3 – Plantes peu toxiques

Absinthe (Arthemisia absinthium), Amour en cage (Physalis alkekengi), Aucuba (Aucuba japonica), Chèvrefeuille (Lonicera caprifolium et nitida), Clivie vermillon (Clivia miniata), Cornouillers (Cornus stolonifera et sanguinea), Cotonéaster, Fragon épineux (Ruscus aculeatus), Gaulthérie (Gaultheria procumbens), Ginkgo (Ginkgo biloba), Iris des marais (Iris pseudacorus), Laurier-tin (Viburnum tinus), Marronnier d’Inde (Aesculus hippocastanum), Perce-neige (Galanthus nivalis), Pervenche (Vinca minor), Philodendron (Philodendron sp.), Poinsettia (Euphorbia pulcherrima), Pommier d’Amour (Solanum pseudocapsicum), Pyracantha (Pyracantha sp.), Skimmia (Skimmia japonica), Sorbier des oiseleurs (Sorbus aucuparia), Sureau noir (Sambucus nigra), Symphorine blanche (Symphoricarpos albus), Vigne vierge (Parthenocissus quinquefolia), Viornes diverses.

4 – Autre plante toxique des jardins d’agrément

La Berce du Caucase (Heracleum mantegazzianum), plante invasive dont la sève contient une toxine qui réagit avec la lumière, peut provoquer d’intenses inflammations et brûlures au niveau de la peau.

Conclusion

Pour terminer sur une note plus optimiste, on constate que pratiquement toutes les plantes toxiques possèdent des vertus médicinales reconnues et toujours exploitées dans la panoplie pharmaceutique actuelle. Comme l’affirmait Paracelse, le médecin astrologue et alchimiste suisse du XVIe siècle qui a fondé la toxicologie :

« Tout est poison, rien n’est poison. C’est la dose qui fait le poison. »

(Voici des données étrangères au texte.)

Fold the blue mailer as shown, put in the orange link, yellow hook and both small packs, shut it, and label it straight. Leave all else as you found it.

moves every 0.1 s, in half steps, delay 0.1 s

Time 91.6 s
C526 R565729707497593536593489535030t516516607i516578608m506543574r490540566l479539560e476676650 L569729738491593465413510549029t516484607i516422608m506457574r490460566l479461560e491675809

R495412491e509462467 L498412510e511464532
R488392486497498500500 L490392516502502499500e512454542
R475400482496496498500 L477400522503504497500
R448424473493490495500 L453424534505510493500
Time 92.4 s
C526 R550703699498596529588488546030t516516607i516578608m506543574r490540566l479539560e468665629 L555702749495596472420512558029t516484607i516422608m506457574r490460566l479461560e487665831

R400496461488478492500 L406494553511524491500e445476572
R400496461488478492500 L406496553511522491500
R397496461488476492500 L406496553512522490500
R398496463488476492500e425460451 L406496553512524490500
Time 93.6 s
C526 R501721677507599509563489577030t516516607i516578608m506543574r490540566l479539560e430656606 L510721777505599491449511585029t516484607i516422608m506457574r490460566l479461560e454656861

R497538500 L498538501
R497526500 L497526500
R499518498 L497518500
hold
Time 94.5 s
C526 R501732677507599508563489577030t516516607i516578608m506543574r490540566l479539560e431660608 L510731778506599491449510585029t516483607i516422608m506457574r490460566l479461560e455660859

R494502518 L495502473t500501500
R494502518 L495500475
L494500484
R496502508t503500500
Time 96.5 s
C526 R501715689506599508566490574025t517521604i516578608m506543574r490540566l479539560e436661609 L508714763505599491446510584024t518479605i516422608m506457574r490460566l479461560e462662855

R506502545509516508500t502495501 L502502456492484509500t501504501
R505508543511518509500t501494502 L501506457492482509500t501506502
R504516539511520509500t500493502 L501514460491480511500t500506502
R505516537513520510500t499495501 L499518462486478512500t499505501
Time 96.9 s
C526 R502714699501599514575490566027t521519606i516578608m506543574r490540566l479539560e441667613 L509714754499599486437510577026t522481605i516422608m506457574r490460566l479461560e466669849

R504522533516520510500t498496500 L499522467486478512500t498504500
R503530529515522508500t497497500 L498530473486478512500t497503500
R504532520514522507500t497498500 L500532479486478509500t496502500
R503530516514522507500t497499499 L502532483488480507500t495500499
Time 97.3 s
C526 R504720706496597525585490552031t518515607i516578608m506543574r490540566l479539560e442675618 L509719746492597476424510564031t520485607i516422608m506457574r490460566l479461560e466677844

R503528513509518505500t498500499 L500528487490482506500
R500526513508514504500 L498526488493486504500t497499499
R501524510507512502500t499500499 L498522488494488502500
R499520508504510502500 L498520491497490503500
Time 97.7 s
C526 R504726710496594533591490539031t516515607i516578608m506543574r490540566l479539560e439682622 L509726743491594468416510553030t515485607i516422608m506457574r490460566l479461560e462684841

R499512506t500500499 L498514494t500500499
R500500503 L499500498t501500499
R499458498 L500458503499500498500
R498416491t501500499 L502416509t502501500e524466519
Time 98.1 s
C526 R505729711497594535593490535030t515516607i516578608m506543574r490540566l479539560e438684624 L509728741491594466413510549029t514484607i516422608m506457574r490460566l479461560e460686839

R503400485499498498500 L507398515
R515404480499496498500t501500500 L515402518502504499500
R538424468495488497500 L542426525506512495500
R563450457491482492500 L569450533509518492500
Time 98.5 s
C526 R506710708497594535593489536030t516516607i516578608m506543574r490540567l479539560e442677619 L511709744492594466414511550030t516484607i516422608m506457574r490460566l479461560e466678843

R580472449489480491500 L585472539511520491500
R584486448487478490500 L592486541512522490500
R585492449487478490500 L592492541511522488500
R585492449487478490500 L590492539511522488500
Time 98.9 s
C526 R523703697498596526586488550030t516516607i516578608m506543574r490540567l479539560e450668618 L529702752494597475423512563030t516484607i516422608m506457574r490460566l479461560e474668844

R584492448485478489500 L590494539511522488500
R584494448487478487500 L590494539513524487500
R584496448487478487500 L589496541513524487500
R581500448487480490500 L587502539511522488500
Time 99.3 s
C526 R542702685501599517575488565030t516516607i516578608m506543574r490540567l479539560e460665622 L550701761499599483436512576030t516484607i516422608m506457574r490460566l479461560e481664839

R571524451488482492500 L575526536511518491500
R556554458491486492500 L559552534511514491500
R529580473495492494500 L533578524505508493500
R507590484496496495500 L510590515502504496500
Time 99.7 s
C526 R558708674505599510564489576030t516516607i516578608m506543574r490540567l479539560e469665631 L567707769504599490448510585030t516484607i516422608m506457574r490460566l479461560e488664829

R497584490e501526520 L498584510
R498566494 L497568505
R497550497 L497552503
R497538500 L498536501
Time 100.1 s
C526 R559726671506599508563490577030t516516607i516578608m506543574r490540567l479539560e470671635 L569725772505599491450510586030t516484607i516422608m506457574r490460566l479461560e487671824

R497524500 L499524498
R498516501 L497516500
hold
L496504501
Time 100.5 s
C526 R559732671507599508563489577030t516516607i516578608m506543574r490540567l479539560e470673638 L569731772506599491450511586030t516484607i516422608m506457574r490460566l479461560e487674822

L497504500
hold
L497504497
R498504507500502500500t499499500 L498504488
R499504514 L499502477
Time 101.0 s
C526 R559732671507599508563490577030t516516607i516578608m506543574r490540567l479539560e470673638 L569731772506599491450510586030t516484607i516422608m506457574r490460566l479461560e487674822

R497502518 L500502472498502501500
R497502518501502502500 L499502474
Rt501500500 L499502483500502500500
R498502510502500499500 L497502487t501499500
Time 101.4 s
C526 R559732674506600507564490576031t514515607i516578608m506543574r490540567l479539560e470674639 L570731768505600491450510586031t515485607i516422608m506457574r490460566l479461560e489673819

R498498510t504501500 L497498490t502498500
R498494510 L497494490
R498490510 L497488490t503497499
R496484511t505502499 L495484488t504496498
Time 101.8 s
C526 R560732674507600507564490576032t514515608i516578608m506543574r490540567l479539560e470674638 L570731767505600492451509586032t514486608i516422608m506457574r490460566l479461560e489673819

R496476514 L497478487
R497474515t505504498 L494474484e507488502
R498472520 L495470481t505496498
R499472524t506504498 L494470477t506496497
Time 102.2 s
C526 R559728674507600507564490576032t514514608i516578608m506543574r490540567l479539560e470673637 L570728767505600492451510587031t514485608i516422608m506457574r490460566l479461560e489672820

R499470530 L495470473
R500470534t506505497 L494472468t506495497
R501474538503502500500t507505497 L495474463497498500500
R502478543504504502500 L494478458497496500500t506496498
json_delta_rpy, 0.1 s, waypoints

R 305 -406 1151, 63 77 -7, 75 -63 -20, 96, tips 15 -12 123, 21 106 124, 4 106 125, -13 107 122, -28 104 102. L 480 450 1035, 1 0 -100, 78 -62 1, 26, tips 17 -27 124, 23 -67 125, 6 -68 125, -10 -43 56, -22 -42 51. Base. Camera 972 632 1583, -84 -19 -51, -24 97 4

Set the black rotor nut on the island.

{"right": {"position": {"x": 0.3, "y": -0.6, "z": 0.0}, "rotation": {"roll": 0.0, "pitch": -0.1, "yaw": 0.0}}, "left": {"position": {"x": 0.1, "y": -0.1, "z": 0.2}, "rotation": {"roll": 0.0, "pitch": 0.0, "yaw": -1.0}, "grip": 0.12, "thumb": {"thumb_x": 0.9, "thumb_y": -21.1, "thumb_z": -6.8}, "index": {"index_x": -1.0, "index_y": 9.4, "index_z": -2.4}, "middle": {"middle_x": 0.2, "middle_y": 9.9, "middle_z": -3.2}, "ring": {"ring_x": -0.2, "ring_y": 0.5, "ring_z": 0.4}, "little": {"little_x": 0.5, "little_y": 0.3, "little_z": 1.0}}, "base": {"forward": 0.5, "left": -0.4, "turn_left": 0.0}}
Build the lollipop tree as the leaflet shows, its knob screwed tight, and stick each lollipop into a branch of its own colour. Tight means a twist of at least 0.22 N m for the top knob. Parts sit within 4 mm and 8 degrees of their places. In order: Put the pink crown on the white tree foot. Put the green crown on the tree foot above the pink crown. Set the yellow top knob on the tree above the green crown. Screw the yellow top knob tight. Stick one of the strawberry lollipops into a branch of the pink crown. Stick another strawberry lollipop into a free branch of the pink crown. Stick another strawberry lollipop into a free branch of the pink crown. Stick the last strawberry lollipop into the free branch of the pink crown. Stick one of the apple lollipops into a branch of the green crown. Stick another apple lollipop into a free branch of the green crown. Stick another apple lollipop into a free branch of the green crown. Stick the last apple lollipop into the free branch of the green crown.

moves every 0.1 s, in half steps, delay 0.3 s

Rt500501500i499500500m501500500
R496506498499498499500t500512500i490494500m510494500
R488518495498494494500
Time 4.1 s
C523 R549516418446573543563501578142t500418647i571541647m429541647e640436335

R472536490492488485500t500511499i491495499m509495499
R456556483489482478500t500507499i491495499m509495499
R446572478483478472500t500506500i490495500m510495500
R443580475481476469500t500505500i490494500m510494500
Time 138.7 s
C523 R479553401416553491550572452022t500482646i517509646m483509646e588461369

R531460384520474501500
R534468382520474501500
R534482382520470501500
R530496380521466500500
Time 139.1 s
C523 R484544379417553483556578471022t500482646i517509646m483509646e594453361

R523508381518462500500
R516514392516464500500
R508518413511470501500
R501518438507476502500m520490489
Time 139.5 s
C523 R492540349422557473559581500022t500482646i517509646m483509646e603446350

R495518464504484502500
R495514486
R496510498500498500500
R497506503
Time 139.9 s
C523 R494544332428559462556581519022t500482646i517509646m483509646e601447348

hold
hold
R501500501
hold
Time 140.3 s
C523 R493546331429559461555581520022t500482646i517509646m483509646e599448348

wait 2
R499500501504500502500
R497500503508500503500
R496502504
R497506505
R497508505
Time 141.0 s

C’est donc bien par la connaissance des plantes qui nous environnent et par le principe de précaution, qui nous interdit de consommer toute plante inconnue, que les accidents seront évités.

 

Jean-Luc Boulard
Président de la Société horticole de Sens et membre du comité de rédaction de Jardins de France

 

Ilex × altaclerensis ’Golden King’

(1*) Analyse du système d’information des centres antipoison et de toxicovigilance (CAPTV) – Julie Lemoine, docteur en pharmacie – lauréate du prix de projet 2017 du comité scientifique de la SNHF.

(2*) Par exposition, l’on entend: ingestion, contact.

(3*) Site Internet : www.toxiplante.fr – base de données d’un collectif de pharmaciens sous la conduite de Claude Hammer.

(4*) Étude de Julie Lemoine, déjà citée.